A raunchy comedy: She’s the He
YouTube
You know the drill: a bonkers lose-my-virginity plan is hatched by inseparable high-school best buds who are so eager to get girls to notice them, they can hardly think straight.
So, they don’t think … straight. For reasons that could only make sense to horny 17-year-olds, Ethan and Alex decide the way to catch the attention of the school’s hottest girls is to pretend to be trans.
Filmmaker Siobhan McCarthy uses that premise to tell a sweet story about Ethan (who realizes mid-scam that she really is trans), while also mocking some of the more ridiculous transphobic notions — “bathroom scare,” anyone? — that have been politically weaponized recently.
When the whole football team decides that donning women’s attire is a small price to pay to get access to the girls’ locker room, McCarthy prompts boisterous laughs while also establishing how idiotic and unlikely this scenario would be in real life. Casting trans men — say, team captain played by Emmett Preciado — as the cis male characters allows McCarthy to further poke at conservative anxieties.
As leads Alex and Ethan, Nico Carney (a sharp trans comic whose read on toxic masculinity proves hilarious), and Misha Osherovich (sweetly affecting as Ethan discovers her true self) head a terrific, mostly trans and non-binary cast. And a similarly queer team behind the camera helps make She’s the He a raucous, touching, seriously fun charmer — think Some Like It Hot meets American Pie with a Heartstopper vibe.
The romance: Girls Like Girls
YouTube
This gentle teen love story sprang from a hit song Hayley Kiyoko released in 2015. The music video that accompanied the song pictured a budding lesbian romance and has since racked up over 160 million YouTube views. In 2023, Kiyoko penned a young adult book version, which debuted at the top of bestseller lists. Now, she’s brought all of those elements together in a movie about Coley (Maya da Costa) and Sonya (Myra Molloy), two 17-year-old girls navigating a summer romance that takes both of them by surprise.

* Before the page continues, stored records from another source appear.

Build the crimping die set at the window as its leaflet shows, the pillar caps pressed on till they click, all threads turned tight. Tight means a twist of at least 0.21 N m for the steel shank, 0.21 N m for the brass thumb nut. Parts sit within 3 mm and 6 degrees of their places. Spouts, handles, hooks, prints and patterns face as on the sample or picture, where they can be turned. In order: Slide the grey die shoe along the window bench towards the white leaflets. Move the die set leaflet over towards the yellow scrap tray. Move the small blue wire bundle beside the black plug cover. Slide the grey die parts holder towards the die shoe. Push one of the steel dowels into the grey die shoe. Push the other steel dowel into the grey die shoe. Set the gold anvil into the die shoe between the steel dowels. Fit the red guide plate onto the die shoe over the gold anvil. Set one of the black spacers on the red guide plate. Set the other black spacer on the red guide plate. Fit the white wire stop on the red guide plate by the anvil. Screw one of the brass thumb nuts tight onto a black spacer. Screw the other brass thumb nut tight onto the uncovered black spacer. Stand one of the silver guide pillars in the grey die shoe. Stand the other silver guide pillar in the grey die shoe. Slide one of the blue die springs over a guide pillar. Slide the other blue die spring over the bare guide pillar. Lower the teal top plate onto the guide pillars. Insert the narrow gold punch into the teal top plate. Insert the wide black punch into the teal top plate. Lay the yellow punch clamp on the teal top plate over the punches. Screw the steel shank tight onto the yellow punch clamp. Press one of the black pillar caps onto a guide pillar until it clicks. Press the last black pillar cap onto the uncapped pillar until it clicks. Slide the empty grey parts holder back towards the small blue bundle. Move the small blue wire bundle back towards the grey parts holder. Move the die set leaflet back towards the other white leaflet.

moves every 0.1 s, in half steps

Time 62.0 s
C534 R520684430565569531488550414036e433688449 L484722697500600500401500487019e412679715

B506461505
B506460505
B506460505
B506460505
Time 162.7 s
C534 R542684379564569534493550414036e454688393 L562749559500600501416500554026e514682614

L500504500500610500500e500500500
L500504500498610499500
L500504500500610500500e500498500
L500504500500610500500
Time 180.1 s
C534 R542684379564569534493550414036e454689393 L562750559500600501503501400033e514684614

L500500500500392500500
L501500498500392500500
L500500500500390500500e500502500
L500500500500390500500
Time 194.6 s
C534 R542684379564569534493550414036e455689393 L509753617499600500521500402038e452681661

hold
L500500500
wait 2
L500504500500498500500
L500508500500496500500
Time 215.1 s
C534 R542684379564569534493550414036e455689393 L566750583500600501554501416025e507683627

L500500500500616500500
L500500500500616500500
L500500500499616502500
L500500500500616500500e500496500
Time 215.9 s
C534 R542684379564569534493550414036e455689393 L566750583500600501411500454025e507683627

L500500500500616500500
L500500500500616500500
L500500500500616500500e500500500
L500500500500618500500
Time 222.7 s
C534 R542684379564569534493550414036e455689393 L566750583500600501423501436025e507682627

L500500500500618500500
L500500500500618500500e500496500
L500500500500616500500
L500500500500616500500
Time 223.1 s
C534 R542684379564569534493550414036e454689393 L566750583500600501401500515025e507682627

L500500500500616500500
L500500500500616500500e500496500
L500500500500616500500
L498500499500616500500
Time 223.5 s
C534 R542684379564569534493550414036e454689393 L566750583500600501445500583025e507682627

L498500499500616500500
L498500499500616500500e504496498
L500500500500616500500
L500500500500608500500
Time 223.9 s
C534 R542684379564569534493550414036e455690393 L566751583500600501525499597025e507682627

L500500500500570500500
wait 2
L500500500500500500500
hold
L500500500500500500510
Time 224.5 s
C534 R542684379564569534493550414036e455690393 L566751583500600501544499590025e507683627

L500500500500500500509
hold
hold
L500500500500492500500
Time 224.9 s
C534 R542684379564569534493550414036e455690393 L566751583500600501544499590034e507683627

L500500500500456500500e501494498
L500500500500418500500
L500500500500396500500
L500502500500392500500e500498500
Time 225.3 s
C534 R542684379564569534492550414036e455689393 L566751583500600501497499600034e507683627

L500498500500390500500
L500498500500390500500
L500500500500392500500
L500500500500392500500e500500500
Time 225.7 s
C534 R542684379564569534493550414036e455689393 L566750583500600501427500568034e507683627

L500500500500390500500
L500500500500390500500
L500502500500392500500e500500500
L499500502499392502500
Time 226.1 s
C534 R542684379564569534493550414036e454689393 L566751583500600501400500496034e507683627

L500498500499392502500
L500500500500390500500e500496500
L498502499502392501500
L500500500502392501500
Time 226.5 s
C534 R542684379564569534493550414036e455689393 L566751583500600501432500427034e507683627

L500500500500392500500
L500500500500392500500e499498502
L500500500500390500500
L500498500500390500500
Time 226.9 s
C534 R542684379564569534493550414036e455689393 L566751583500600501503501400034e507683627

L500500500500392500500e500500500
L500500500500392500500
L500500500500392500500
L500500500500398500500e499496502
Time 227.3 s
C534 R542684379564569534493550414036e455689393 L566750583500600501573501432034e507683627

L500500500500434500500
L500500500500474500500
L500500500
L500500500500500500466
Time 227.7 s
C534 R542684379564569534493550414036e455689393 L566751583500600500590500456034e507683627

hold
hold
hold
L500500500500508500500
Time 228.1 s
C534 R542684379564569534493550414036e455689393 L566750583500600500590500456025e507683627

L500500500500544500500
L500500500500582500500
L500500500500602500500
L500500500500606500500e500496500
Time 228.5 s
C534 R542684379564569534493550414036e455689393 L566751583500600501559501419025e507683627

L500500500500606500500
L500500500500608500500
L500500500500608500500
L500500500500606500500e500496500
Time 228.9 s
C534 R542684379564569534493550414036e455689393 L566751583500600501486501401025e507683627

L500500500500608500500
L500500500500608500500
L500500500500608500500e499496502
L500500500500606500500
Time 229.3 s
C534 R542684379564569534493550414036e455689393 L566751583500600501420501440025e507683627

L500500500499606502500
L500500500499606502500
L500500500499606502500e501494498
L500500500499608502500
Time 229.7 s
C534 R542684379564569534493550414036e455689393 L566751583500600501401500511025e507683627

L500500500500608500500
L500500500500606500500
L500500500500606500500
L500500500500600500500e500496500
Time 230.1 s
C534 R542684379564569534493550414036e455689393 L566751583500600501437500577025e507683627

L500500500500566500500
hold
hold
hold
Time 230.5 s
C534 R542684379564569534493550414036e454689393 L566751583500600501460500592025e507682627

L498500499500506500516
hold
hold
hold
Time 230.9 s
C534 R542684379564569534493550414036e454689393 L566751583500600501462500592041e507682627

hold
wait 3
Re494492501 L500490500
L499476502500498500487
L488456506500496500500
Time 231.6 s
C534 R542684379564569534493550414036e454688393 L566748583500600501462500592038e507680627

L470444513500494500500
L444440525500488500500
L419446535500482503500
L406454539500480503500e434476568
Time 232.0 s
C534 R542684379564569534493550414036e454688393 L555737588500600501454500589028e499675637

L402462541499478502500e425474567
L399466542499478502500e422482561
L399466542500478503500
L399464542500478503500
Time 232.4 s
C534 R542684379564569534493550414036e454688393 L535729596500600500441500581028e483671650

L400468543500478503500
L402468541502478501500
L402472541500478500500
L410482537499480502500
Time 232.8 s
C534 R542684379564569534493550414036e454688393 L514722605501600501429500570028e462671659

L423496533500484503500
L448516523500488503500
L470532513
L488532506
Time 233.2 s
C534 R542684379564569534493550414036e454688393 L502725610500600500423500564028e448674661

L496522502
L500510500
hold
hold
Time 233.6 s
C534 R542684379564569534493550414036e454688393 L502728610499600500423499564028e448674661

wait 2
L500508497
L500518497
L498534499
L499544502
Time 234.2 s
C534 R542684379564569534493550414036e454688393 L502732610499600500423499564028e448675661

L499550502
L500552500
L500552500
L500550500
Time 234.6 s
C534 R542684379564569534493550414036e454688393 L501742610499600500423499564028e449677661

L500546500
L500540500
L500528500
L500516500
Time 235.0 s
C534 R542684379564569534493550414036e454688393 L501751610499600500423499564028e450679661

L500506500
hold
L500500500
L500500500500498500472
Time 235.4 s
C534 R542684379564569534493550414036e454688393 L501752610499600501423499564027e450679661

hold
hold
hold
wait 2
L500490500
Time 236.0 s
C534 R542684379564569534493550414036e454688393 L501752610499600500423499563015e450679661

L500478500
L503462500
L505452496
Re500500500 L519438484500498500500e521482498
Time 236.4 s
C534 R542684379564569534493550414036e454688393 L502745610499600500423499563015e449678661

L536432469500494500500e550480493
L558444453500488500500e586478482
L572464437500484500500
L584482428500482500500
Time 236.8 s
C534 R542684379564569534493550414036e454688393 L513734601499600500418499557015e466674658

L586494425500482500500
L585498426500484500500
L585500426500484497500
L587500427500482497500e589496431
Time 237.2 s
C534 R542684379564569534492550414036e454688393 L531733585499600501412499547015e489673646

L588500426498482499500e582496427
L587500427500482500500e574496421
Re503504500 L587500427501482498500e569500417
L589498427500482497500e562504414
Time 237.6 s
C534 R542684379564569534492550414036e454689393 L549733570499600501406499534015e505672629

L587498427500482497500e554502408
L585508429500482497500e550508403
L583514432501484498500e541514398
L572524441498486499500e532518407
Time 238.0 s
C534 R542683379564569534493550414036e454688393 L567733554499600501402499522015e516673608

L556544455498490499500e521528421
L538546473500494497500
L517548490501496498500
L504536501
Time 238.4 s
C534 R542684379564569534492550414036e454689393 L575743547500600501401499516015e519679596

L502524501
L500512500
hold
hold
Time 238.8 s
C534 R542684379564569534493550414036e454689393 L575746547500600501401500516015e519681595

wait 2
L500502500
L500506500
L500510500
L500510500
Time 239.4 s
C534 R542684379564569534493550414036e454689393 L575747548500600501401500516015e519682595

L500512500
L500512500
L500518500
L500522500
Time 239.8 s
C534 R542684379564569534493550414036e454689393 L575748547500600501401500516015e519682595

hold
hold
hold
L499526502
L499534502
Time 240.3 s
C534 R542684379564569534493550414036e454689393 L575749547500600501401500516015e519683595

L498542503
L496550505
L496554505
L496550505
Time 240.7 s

First-time filmmaker Kiyoko seems content to honor teen romance conventions in a more or less by-the-book tale of first love that has been through enough permutations to feel vaguely workshopped. Still, she’s gotten engaging performances from her leads, as well as from a supporting cast that includes Zach Braff as a loving dad, and Levon Hawke (son of Ethan Hawke and Uma Thurman) as Sonya’s jealous boyfriend.
The horror thriller: Leviticus
YouTube
First-time feature writer/director Adrian Chiarella uses horror conventions in this Australian thriller to explore the trauma caused by a particularly callous strain of homophobic cruelty. The story is centered in a small mill town where high school boys Naim (Joe Bird) and Ryan (Stacy Clausen) fall for each other, only to run afoul of the conservative teachings of their religious community.
Chiarella imagines a Christian sect that has put conversion therapy on steroids, curbing queer desire with a scare-away-the-gay ritual that conjures supernatural demons. The boys smirk as church leaders conduct the ritual, but later discover that when they’re left alone, they’re attacked by murderous entities that take the form of the person they love — each other. Soon, reaching out to — even just seeing each other in school hallways fills them with anxiety. This is, of course, the design: the church leaders want them to be scared. And it will never end.
It’s a conversion therapy metaphor as apt for gay kids as the metaphor in Jordan Peele’s thriller Get Out was for victims of racial bigotry.
Breathtakingly well-crafted, Leviticus clearly has queer teen audiences in mind — all three of these films do — but not exclusively. Yes, Leviticus fills a representation gap. It’s also freakin’ scary.